Carlos María de Bustamante was born in the city of Oaxaca on 4 November 1774. In 1796 he took up the study of law, participated in the attempts to secure Mexico's independence from Spain, and, when that was finally achieved, opposed Agustín de Iturbide's designs to transform the newborn republic into a hereditary monarchy. Repeatedly imprisoned and banished, he was nevertheless appointed to important positions in the Government. The Mexican-American War of 1846-48 was a source of deep grief to him.

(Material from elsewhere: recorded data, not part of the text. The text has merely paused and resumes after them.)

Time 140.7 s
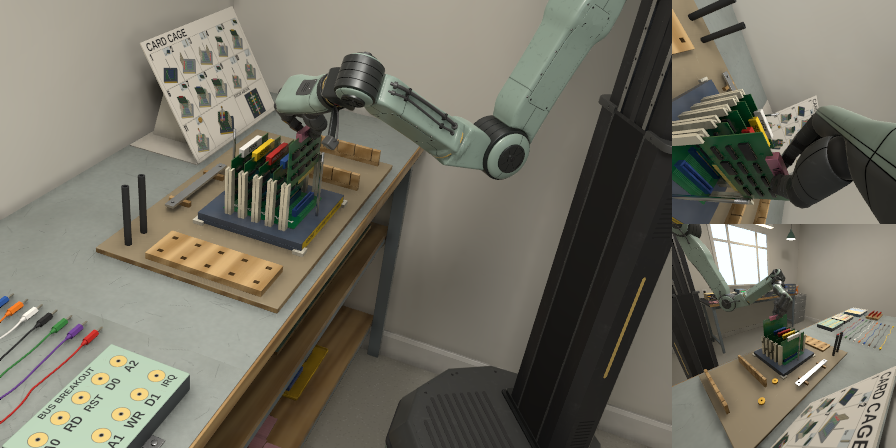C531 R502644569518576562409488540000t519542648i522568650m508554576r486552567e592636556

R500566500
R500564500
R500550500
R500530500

He founded the Mexican newspaper Diario de Mexico in 1805 in which he expressed their independence liberal ideas and because this, he went to jail many times. After the Cádiz constitution he founded the newspaper "El Juguetillo". In 1813 José María Morelos y Pavón named him as editor in the independence newspaper Correo Americano del Sur.

Carlos María de Bustamante become deputy for the Provincia de Mexico in the Congress of Chilpancingo where he wrote the inaugural speech for Morelos, which "declared that the insurgents were about to free Mexicans from the chains of serfdom imposed on them in 1521." Bustamante participated in the writing of first Mexican Constitution. He spend most of the time between 1815 and 1822 in jail. In 1822, after Mexican independence was achieved, Bustamente was elected deputy of Oaxaca.

His historical sketch of The Mexican-American War is a sad record of the decay and disintegration which afflicted Mexico at the time. He writes with the greatest frankness, and unsparingly, about the conduct of the war on the Mexican side. His autobiography Lo que se dice, y lo que se hace, 1833, published in 1833, is also valuable as a fragment of contemporary history.